Unimprovable, it seems to me.

Lessons for Employers

Getting to the root of the employee’s claimed stress issue quickly is essential. The employer needs to ask up front specifically what about the way he has been treated at work has led to his absence and what specifically he would consider to be his desired remedy.  Both of these are necessary components for the proper consideration of the employee’s issues, whether or not via the formal grievance procedure.  Then you have a choice:

You can then push the absent employee into that procedure if you wish, hopefully safe in the knowledge that his doctor will usually agree that the fastest route to recovery for the patient is to have the argument and get it behind him as soon as possible. But a formal grievance procedure is like an artillery duel – each party’s position gets more entrenched and his animosity for the other grows as quickly as his willingness to leave his foxhole shrinks.  Trying to bring an alienated employee back to work by shelling him with HR letters will be an uphill struggle.

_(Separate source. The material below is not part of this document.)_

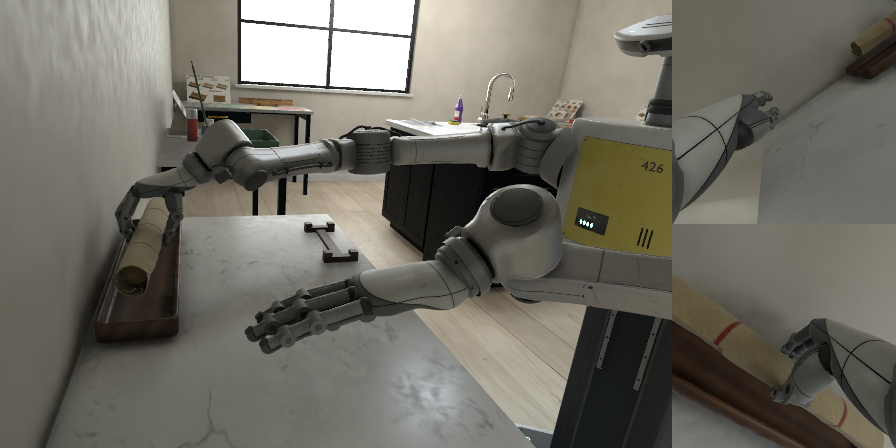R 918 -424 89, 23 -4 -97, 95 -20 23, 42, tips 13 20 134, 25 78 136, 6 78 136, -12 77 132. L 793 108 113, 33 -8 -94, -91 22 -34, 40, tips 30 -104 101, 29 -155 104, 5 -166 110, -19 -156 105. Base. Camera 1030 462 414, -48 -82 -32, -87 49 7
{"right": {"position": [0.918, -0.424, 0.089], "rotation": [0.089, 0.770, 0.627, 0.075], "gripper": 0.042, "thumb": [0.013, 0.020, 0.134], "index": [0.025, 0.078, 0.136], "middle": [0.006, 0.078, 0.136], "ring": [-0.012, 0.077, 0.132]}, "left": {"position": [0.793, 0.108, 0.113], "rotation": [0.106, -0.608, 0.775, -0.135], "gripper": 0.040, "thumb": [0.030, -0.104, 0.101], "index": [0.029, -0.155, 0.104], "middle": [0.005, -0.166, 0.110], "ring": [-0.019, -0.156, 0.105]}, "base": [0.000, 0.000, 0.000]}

One better way forward in such a case is to propose a mediation or facilitation between the employee and the person he blames for his absence. This may or may not work but a mediation does not have to succeed to assist the employer:

  • The employee may be persuaded that his understanding of what happened or why was misplaced, removing his mental blockage about a return to work. The manager may equally learn to avoid the employee’s own psychological triggers so that a new and more mutually respectful relationship can be created.

  • Alternatively, the mediation may fail. That failure may reinforce the employee’s views of the rightness of his decision to stay away from work, but equally it allows the employer to move a major step closer to a reasonable conclusion that things have become irretrievable, and hence that the employee has to go.

  • Or the employee may have worked himself into such a lather about the manager that he will not meet with him at all, even in the safe space of a mediation. Bearing in mind that the fastest way to address this sort of medical complaint is to deal with the external stressor, such a refusal could constitute a failure to comply with a reasonable management instruction. It could also be seen as akin to any incapability case where the employee consistently fails to comply with doctor’s orders and so prevents or delays his own recovery.

Relationships which the employee believes so broken as to justify his removing himself from work with “stress” almost never mend themselves unaided. Statistics show a sharply reduced chance of a successful return after absence of 6 weeks or more. It therefore makes good sense to offer this mediation option at the earliest opportunity. If it works, fab, but even if it does not then the employer’s hand in any decision to dismiss in a case like Herry is greatly strengthened, whether or not the employee’s absence is found to be by reason of a disability.